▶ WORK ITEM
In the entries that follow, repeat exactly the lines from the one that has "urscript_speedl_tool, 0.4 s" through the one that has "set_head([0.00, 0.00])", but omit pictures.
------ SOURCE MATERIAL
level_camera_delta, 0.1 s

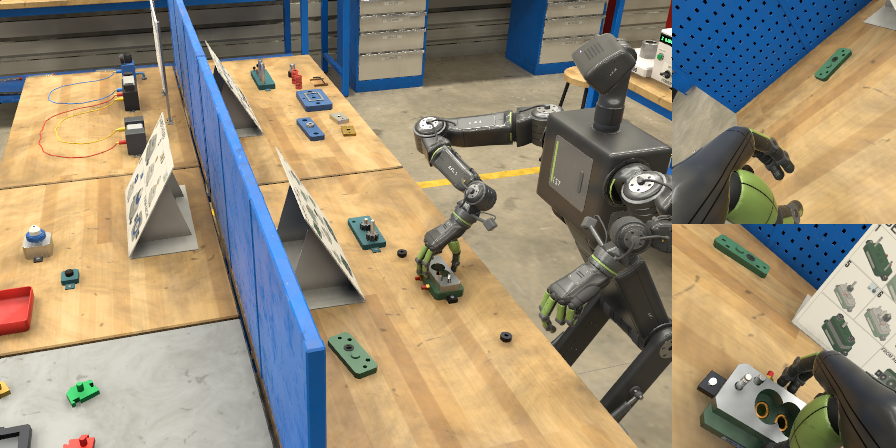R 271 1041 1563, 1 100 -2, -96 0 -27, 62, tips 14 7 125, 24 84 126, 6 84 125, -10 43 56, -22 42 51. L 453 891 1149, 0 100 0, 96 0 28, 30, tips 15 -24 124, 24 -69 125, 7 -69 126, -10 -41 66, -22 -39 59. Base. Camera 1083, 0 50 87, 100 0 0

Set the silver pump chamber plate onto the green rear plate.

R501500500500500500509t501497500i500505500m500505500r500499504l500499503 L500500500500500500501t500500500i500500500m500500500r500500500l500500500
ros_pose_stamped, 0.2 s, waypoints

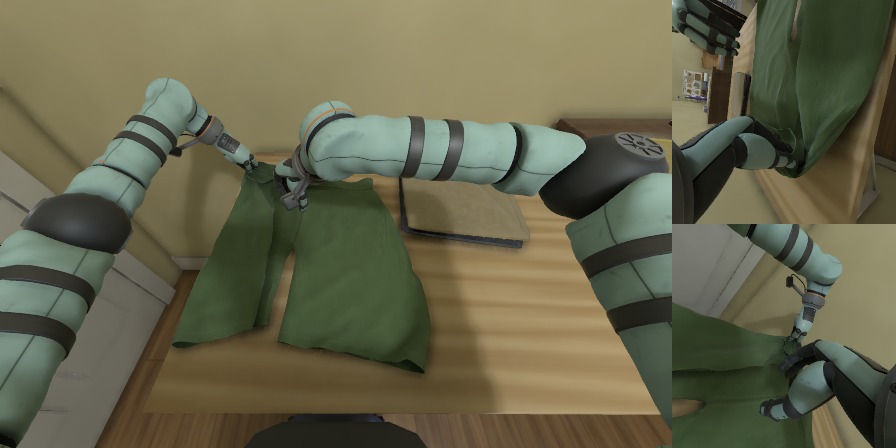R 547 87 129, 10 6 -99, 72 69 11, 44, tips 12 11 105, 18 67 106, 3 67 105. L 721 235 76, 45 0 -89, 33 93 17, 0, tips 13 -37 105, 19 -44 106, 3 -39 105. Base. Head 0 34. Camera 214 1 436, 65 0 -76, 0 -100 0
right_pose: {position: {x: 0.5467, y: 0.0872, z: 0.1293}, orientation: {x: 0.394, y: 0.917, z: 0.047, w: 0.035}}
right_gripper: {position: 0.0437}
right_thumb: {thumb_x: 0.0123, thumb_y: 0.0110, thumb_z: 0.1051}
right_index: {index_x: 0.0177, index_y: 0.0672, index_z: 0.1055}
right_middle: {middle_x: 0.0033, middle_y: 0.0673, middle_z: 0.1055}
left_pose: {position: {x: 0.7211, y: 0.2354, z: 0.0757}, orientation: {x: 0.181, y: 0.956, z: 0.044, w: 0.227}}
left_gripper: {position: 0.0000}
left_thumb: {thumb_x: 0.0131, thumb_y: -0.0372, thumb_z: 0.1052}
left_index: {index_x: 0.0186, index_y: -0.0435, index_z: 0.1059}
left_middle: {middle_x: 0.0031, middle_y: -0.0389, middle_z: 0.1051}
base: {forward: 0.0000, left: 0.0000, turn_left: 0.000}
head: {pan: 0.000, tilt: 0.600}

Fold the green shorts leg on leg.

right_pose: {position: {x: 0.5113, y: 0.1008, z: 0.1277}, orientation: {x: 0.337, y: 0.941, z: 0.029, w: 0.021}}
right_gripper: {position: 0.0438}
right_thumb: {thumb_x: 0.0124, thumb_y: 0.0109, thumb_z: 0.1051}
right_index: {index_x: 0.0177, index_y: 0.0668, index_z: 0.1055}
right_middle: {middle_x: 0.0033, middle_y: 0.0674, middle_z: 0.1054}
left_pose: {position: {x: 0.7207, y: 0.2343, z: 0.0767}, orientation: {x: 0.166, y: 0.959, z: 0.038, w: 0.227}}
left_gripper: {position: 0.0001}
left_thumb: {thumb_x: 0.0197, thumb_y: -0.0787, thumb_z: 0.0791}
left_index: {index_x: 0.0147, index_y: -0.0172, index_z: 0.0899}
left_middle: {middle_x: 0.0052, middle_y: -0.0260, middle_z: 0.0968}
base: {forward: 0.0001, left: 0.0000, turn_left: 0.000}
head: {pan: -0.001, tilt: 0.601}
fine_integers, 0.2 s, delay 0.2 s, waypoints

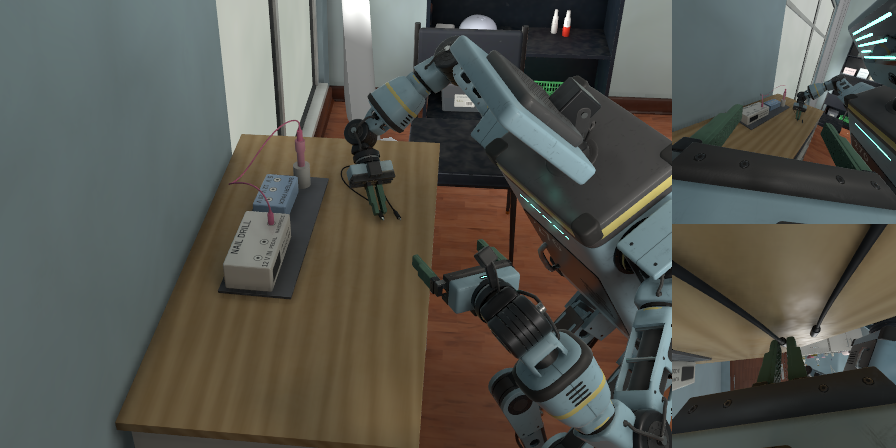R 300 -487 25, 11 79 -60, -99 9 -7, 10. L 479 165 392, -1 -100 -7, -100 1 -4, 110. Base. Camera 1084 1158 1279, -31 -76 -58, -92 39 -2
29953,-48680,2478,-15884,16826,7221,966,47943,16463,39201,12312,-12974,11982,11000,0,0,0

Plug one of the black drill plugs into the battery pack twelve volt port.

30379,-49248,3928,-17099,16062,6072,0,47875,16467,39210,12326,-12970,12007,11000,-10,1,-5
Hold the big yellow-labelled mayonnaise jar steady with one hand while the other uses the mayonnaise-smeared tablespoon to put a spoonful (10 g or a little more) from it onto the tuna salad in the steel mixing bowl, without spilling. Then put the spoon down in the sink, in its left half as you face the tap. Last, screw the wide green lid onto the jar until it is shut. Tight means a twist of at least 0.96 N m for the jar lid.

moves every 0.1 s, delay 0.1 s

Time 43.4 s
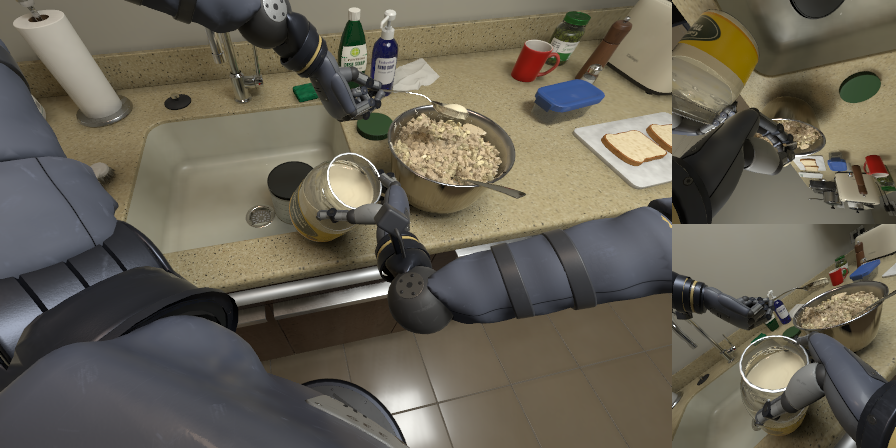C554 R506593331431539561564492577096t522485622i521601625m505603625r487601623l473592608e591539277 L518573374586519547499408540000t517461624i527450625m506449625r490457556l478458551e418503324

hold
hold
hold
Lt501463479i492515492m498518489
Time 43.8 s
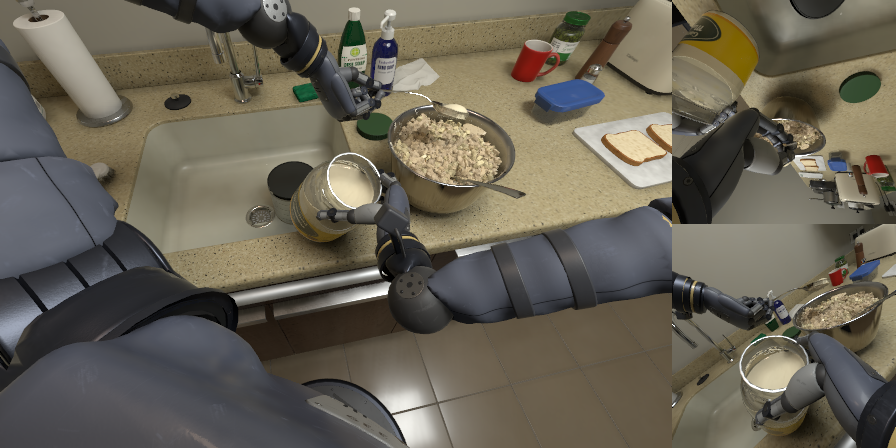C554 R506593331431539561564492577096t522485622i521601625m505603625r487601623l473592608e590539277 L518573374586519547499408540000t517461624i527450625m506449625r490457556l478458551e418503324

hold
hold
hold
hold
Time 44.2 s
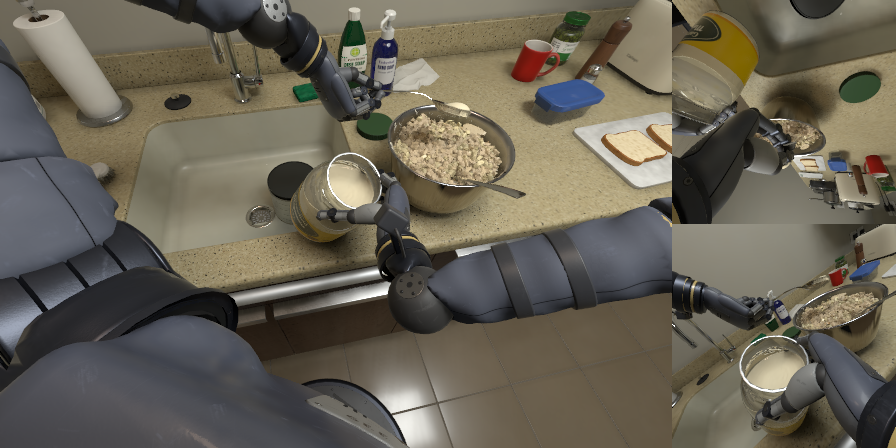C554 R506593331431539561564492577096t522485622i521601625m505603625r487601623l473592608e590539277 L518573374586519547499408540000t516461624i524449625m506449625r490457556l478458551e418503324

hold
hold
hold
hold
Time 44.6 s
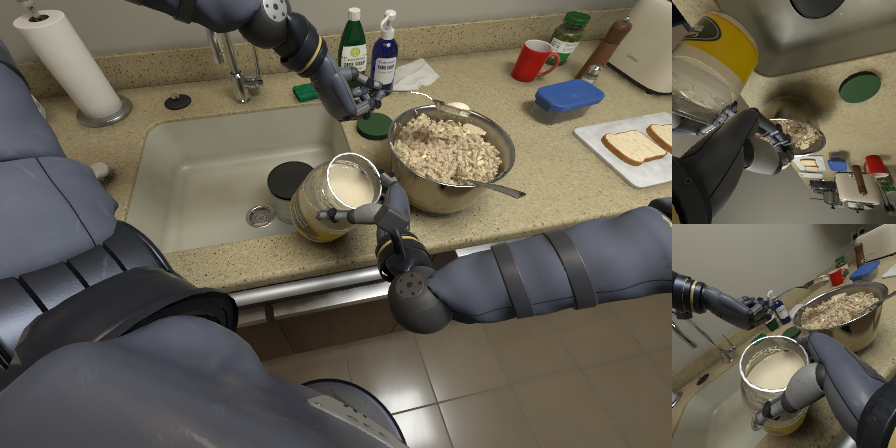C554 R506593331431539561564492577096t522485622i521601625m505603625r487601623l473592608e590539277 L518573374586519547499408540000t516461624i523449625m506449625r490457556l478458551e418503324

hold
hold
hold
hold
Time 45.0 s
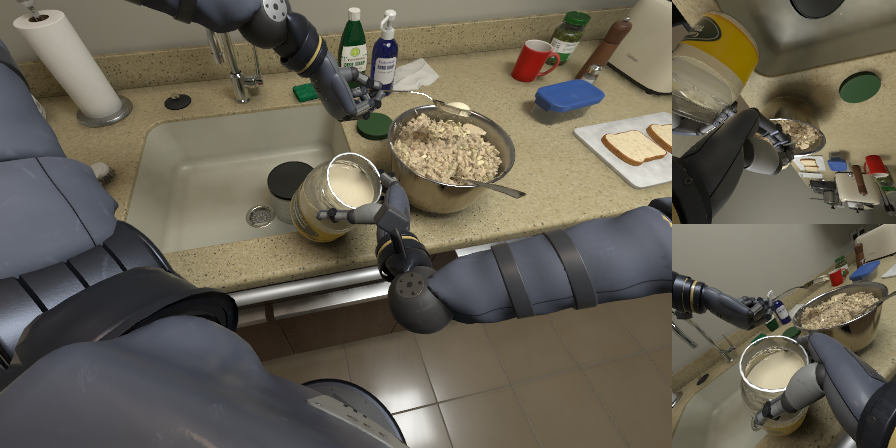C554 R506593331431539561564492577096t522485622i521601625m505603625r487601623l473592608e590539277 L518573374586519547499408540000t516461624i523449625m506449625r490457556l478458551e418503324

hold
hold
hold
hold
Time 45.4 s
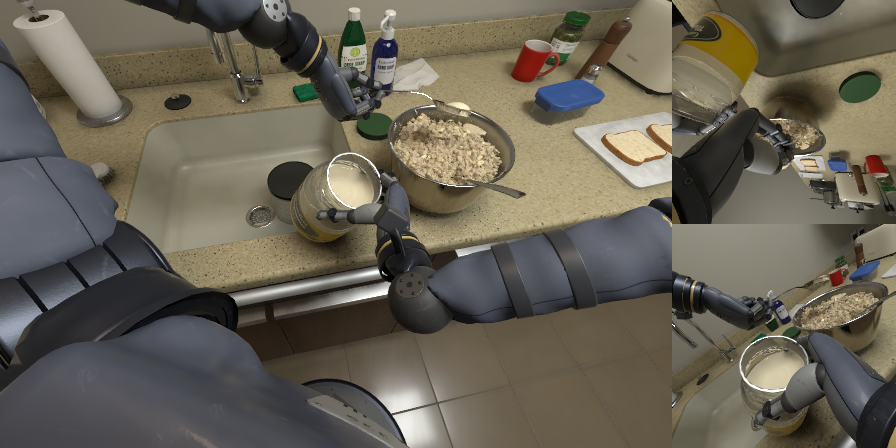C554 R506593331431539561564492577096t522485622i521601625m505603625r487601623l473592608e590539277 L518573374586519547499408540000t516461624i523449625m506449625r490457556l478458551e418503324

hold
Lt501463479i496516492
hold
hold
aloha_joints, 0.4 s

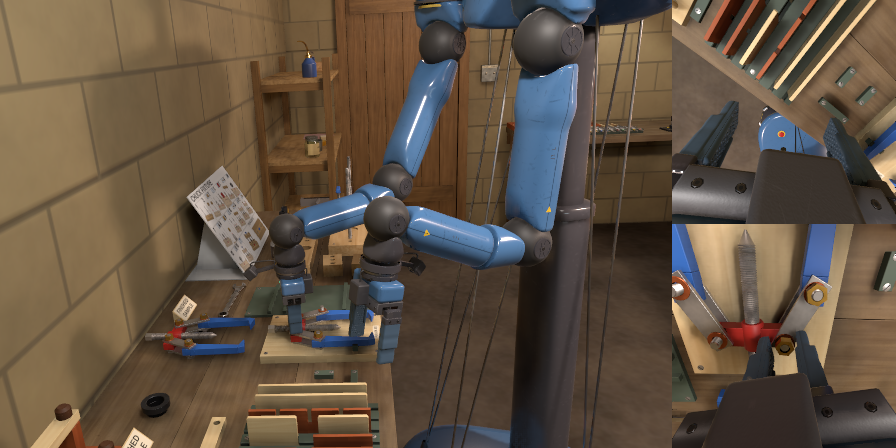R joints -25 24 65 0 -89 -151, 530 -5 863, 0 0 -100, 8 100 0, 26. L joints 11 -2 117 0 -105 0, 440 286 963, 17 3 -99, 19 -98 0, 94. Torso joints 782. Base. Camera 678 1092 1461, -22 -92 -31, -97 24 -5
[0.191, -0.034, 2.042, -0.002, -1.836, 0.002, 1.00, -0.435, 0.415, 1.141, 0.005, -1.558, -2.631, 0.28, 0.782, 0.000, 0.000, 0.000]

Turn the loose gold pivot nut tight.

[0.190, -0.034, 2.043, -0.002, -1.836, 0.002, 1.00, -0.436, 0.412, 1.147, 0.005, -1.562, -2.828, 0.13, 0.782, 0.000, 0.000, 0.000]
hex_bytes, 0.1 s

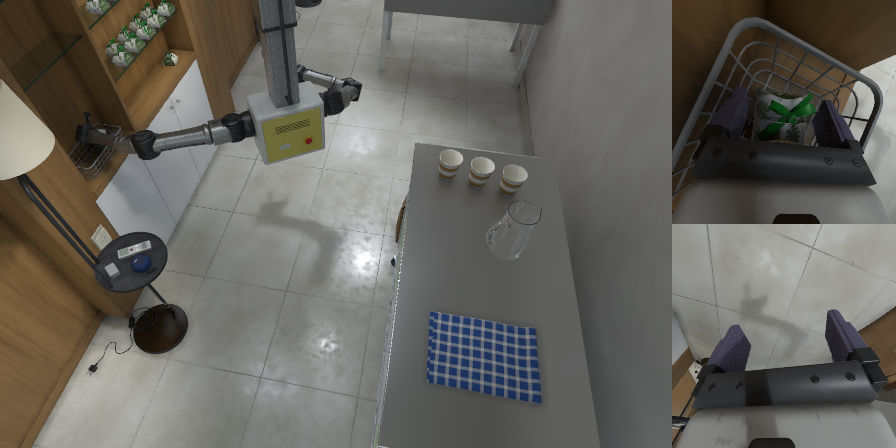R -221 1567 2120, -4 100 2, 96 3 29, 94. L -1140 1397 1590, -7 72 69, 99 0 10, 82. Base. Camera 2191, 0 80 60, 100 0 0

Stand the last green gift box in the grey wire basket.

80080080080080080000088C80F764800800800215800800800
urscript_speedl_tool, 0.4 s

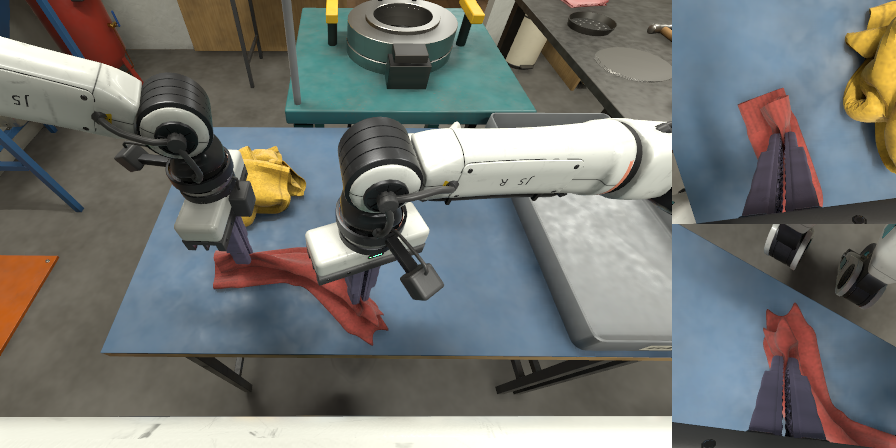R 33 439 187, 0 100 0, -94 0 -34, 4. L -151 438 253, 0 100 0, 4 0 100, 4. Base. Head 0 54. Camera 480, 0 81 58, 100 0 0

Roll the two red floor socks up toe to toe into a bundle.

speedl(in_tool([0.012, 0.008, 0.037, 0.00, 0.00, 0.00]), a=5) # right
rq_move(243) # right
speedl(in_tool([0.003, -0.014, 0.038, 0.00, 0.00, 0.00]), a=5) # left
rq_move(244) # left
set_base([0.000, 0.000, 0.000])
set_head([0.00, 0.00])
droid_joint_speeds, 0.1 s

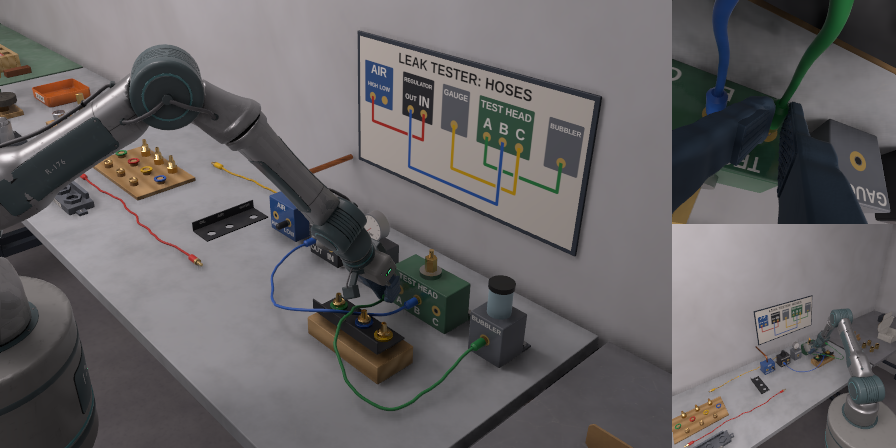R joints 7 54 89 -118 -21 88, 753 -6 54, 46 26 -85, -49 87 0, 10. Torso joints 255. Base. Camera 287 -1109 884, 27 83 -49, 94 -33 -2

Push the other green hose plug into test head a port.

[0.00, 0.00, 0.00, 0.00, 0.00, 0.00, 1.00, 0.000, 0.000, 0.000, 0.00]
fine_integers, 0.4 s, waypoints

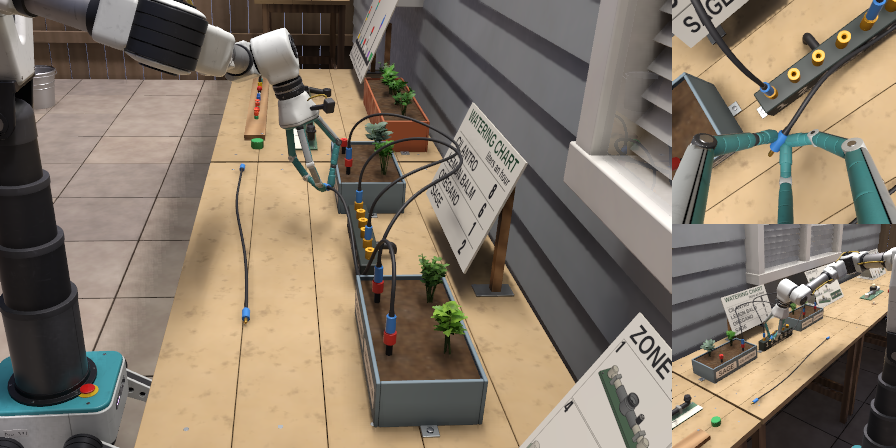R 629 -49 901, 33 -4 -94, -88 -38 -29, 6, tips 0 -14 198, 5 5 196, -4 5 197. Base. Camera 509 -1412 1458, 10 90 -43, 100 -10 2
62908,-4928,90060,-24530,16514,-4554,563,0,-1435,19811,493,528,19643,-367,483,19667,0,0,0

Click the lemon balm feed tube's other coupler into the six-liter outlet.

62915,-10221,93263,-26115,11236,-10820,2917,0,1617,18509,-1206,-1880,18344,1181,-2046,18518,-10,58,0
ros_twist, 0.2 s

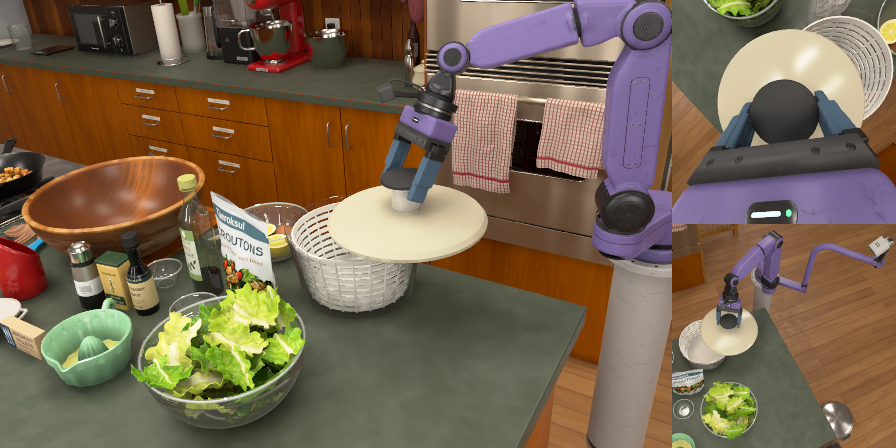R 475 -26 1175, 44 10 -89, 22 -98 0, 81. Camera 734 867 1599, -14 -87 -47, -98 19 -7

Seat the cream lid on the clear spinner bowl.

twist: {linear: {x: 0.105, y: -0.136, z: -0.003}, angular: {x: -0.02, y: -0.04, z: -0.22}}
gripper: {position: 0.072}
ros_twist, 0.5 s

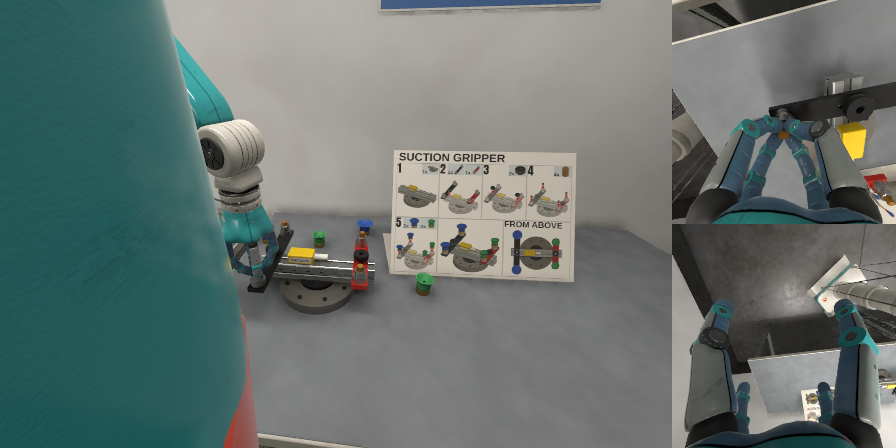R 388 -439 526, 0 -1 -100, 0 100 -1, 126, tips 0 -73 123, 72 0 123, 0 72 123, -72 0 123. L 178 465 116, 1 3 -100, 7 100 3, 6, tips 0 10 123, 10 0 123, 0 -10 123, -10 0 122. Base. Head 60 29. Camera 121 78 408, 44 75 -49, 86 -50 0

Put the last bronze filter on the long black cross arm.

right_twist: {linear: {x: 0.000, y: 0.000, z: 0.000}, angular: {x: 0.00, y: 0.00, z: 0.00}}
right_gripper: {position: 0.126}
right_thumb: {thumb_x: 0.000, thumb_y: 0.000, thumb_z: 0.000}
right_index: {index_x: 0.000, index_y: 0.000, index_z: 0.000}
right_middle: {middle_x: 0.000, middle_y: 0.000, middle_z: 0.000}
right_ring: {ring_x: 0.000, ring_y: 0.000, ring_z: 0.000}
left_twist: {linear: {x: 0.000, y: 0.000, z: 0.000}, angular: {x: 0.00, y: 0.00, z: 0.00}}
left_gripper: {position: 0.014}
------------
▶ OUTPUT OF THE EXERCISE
urscript_speedl_tool, 0.4 s

R 33 439 187, 0 100 0, -94 0 -34, 4. L -151 438 253, 0 100 0, 4 0 100, 4. Base. Head 0 54. Camera 480, 0 81 58, 100 0 0

Roll the two red floor socks up toe to toe into a bundle.

speedl(in_tool([0.012, 0.008, 0.037, 0.00, 0.00, 0.00]), a=5) # right
rq_move(243) # right
speedl(in_tool([0.003, -0.014, 0.038, 0.00, 0.00, 0.00]), a=5) # left
rq_move(244) # left
set_base([0.000, 0.000, 0.000])
set_head([0.00, 0.00])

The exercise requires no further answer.